Most people eligible to vote in the United States don’t bother anymore.

That has democracy experts fretting about the health of self-government here.

Some have looked to Costa Rica for an example of how to conduct an election that attracts heavy participation.

“It’s very festive. It’s like a big national party,” said Patricia Fumero, who is working on a doctorate in history at Kansas University while on leave from the University of Costa Rica.

Costa Rica’s fervor for voting  especially a 40-year tradition of active participation by children  was an inspiration to several Arizona businessmen on a fishing trip to Costa Rica in the late 1980s.

The tourists returned to Arizona with the seed of an idea that blossomed into Kids Voting USA, a national campaign to instill American youth with a lifelong appreciation for voting.

Operated in Douglas County for 10 years, the Kids Voting curriculum in schools comes to a head on Election Day. Children will go to the polls Nov. 5 with a parent or guardian to “vote” on the same issues and candidates as adults.

The Journal-World sponsors the local program in cooperation with Roger Hill Volunteer Center and the public schools.

Creating a stronger voting tradition is an uphill battled in the United States. Just 49 percent of the voting-age population cast ballots in the 2000 presidential election. In contrast, 73 percent of voting-age Costa Ricans participated in their 1998 presidential election.

Voting is required in Costa Rica, but the law isn’t enforced. The national election in Costa Rica is conducted on a Sunday in February. U.S. elections are on a Tuesday in November.

Scheduling the election on a weekend frees people to develop a different attitude, Fumero said.

She said it didn’t make sense to make voting a somber activity.

“There’s music, kids running around and tons of food for those helping people to vote,” she said.

Fumero’s son, Manrique Miranda, a senior at Lawrence High School, said a program such as Kids Voting that included U.S. children in Election Day activities was bound to change attitudes about voting.

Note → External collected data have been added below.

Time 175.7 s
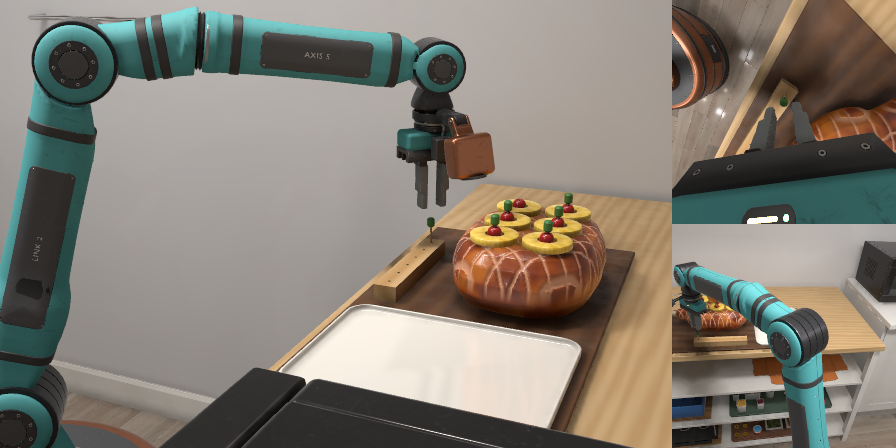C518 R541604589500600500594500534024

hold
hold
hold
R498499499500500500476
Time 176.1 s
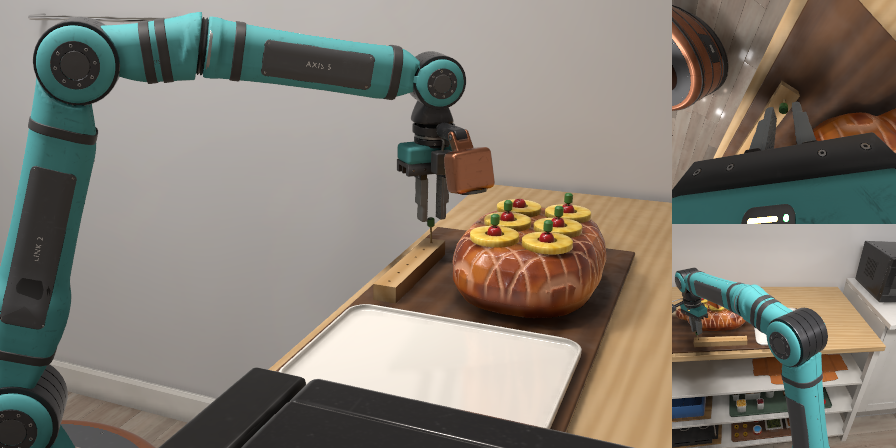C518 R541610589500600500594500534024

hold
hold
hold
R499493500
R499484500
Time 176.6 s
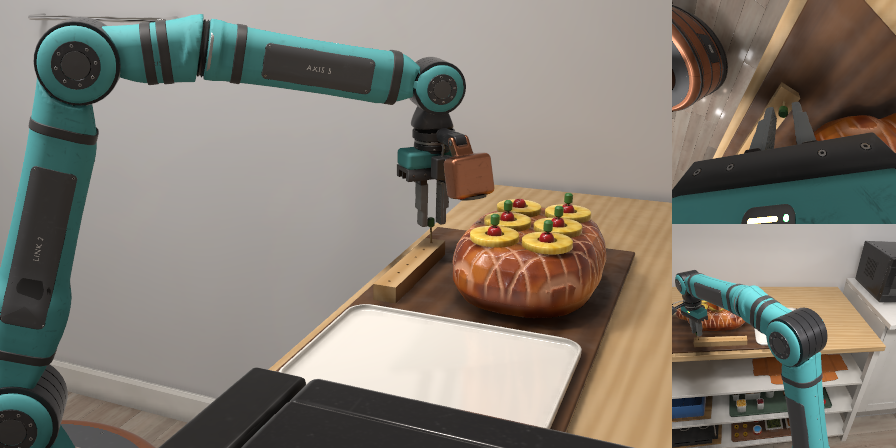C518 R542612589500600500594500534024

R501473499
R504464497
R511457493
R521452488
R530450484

Miranda said his earliest memory of a family outing at the polls was when he was 8 years old and living in San Jose. He has since volunteered at Costa Rican polling sites where it’s common for children to be assigned as escorts for adults.

It has taught him that helping select government leaders is a key to maintaining one of the region’s most stable democracies.

When Miranda marries and starts a family, he will pass on this tradition to his own children, he said.

“I’ll get my kids to vote,” he said. “It’s just fun.”